Я иду через огород, через остатки сада с похожими на скелеты деревьями, пытаясь отыскать тропинки детства. Стёжки тех лет исчезли, но козы протоптали другие — наверное, не такие сказочные, но тоже беззаботные. Я вижу холм, со склона которого я бросался на штурм тишины. Хижина, в которой отец устроил себе мастерскую, развалилась. Одна стена еще стоит, но все остальное обратилось в руины, и ливни почти сровняли их с землей. Я подхожу к низкой стенке, за которой мы, ватага двоюродных братьев, прятались в засаде, подстерегая невидимых врагов. Она частично обрушилась, все заросло сорняками. Где-то здесь мать схоронила моего щенка: он родился мертвым. Я так горевал, что она плакала вместе со мной. Мать… добрая душа, тающая в море воспоминаний, навсегда потерянная в шуме времени любовь. Я сажусь на большой камень и вспоминаю. Я не был сыном султана, но, возвращаясь к прошлому, вижу себя принцем. Раскинув руки, как крылья, я лечу над убогим миром, как молитва над полем битвы, как песня над молчанием тех, кто уже не в силах петь.

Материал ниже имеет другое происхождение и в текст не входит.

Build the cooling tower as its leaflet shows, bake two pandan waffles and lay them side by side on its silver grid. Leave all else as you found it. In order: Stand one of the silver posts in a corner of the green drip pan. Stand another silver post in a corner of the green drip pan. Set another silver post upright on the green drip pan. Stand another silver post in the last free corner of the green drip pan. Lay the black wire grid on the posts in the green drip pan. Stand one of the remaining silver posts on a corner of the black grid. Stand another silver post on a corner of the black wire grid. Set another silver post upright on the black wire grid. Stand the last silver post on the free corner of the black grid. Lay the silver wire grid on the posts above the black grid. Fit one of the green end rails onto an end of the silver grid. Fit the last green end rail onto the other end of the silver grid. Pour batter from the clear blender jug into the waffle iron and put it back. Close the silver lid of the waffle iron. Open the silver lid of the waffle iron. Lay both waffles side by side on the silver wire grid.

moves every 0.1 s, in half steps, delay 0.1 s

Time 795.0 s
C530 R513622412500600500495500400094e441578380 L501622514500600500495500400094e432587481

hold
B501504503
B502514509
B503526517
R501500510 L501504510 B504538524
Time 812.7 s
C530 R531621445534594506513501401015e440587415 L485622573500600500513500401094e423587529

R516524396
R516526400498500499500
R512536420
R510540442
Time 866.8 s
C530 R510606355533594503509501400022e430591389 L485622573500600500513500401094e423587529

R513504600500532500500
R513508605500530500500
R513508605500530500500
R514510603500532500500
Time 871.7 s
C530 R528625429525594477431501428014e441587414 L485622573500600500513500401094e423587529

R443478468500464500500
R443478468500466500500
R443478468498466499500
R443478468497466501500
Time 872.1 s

Теперь солнце освещает мои мысли. Я встаю и поднимаюсь на холм, вершину которого стерегут несколько угрюмых деревьев. По склону взбираюсь на гребень; во времена счастливых войн тут находился мой наблюдательный пункт. Стоило мне здесь расположиться, как мой взгляд убегал так далеко, что, чуть сосредоточившись, я мог разглядеть край света. Сегодня уродливая стена, возникшая по неведомо какому злодейскому плану, нелепо и грузно тянется к моему небу, до того непотребная, что собаки, и те поднимают лапу над зарослями колючек, а не у ее подножия.
— Шарон читает Тору шиворот-навыворот, — слышится у меня за спиной.
За мной стоит седой старик в выцветшем, но опрятном одеянии. Он опирается на крепкую палку; лицо у него печальное; он смотрит на крепостной вал, скрывающий горизонт. Точно Моисей перед Золотым тельцом.
— Вечный Жид не находит себе места, ибо не выносит стен, — говорит он, все так же глядя вперед. — Не случайно он выстроил стену, чтобы плакать у нее. Шарон читает Тору шиворот-навыворот. Думает защитить Израиль от врагов, а сам запирает его в новом гетто, которое, конечно, не такое страшное, но такое же несправедливое…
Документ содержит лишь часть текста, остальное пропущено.